Tuesday, March 31, 2009

Thornton Hough Church
Are you ever lonely?

I read an article recently about loneliness being at epidemic proportions in today's society and a few days later I read another saying loneliness could be as bad for your health as smoking or obesity. One thing I noticed was that loneliness comes in many degrees and many forms. A happily married woman with a close family could feel a sense of loneliness if she did not also have some close friendships outside the family circle. A person with many close friends and an active social life could feel a deep sense of loneliness because they did not have a partner or children.

The articles both made the point that in modern society communication has never been easier - with our mobile phones, our emailing, MSN, facebook and twitter - yet our sense of community, of belonging, has never been weaker. More and more people are living alone, not all of them from choice. We are having fewer and fewer genuine human interactions.

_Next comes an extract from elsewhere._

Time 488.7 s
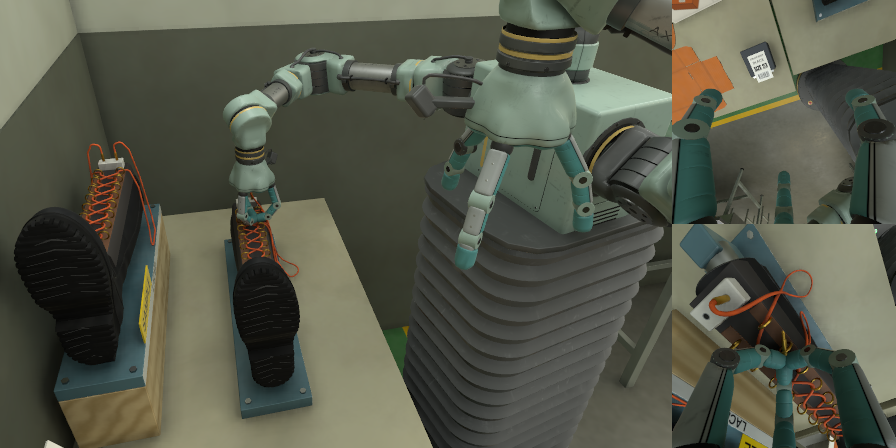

I know what it's like to feel lonely; I suppose we all do. When I started school, I found it hard to make friends, I never seemed to fit in and I still remember wandering the playground alone trying to look as if I didn't care. As I grew up friendships became much easier but I still retain that feeling of being on the outside looking in and am still faintly astonished that anyone wants me as a friend! Even now I find it almost impossible to be pro-active in my friendships...I am scared to suggest something like a trip to the shops or the cinema or even a cup of coffee in case the answer is no- which will make me feel a ridiculous, irrational and disproportionate sense of rejection ( knowing I'm being stupid doesn't really help!)

Being lonely isn't of course the same as being alone. I enjoy being alone, probably because it's only for a few hours each week. I like to potter around my house and garden on my own, I like driving alone, sometimes walking alone and visiting the cinema alone. I'm happy to eat alone too. I like my own company. I don't get bored easily.

However I can't imagine living alone; I have never done it! I went from living with my parents to married life without a break - I'm a real dinosaur, a freak! I have a huge respect for people who live on their own and hope I could manage it too, if I had to.

Sometimes I've felt lonely whilst in a relationship. Often I've felt lonely because I have no blood relations who are close to me except my daughters. I have a wonderful family "by marriage" but on occasion I've been there amongst them all and felt like that lonely kid in the school playground again. Not their fault - mine.

Sometimes I feel lonely because the phone doesn't ring, no-one is texting me and my emails are all spam. Sometimes it's easy to assume I'm the only one feeling left out and out of step.

Look at Facebook and see how some people have 1000 or more friends! Only they aren't friends, are they? No-one could maintain THAT many friendships! I think it's a bit mad how some folk are desperate to appear popular and yet deep down I have this sneaking feeling that the more friends you have, the better person you are. Can you be a good person with NO friends? I struggle to maintain a sense of my own worth if I'm not getting some positive feedback from others.

Experts advise the lonely to do voluntary work to meet new people. Or go to classes or join clubs. It strikes me that that advice is maybe too trite, as if you're chronically lonely you'll either have already tried that and found it didn't work, or you're just too mired in loneliness to give it a go. Even if you do, you might not find making a few friends is the cure. I think loneliness is something inherant in all of us.

One of the articles quoted an nameless woman who said " I am so lonely. I have no friends, because nobody likes me, no matter what I do". That's one of the saddest and bleakest things I've ever read. I can't forget it.

I am lucky; my feelings of loneliness are transient and I can deal with them. Maybe one day medical science will find cures for cancer and for other killer diseases; maybe one day we'll find a cure for loneliness and the unknown woman above will realise that she is likeable and that life can be good. I hope she is ok tonight....

6 comments:

Scriptor Senex said...

Despite (or perhaps because of) being in a long-standing partnership I could equate with a lot of what you wrote. It makes it even more ironic that we live just a few miles from each other.

I am one of those fortunate folk who can be happy on his own or in my partnership but either way I have spells of being lonely and agree it could well be something inherent in some people.

A most thought-provoking post, thanks.

Akelamalu said...

Like you I have never lived on my own and I really wouldn't like to. I don't like being on my own. When I am I have to have the radio or the TV on. You are right though, there is a big difference between being alone and lonliness.

photowannabe said...

A very thought provoking post Julie.
I like you have never lived completely alone. I went from parents home to being married. I really don't feel lonely most of the time. Being an only child I was used to being alone. That is different than being lonely though.
I'm glad your feelings are transient and I think you are dealing with them well too. I do think we could be real friends if we lived closer. (:0)
Sue

Dianne said...

the church is lovely, how green is the grass!

since I got hurt and have mobility issues I have experienced loneliness more than at any other point in my life

I used to take a walk, jump in the car and go to NYC, whatever

now it's harder and that can be a drag

cheshire wife said...

It is very sad that someone can go through life not knowing how to make friends.

Liz Hinds said...

You sound just like me: scared to suggest something in case people say no.

I have plenty of acquaintances but no-one like the Very Best Friend that everyone else seems to have.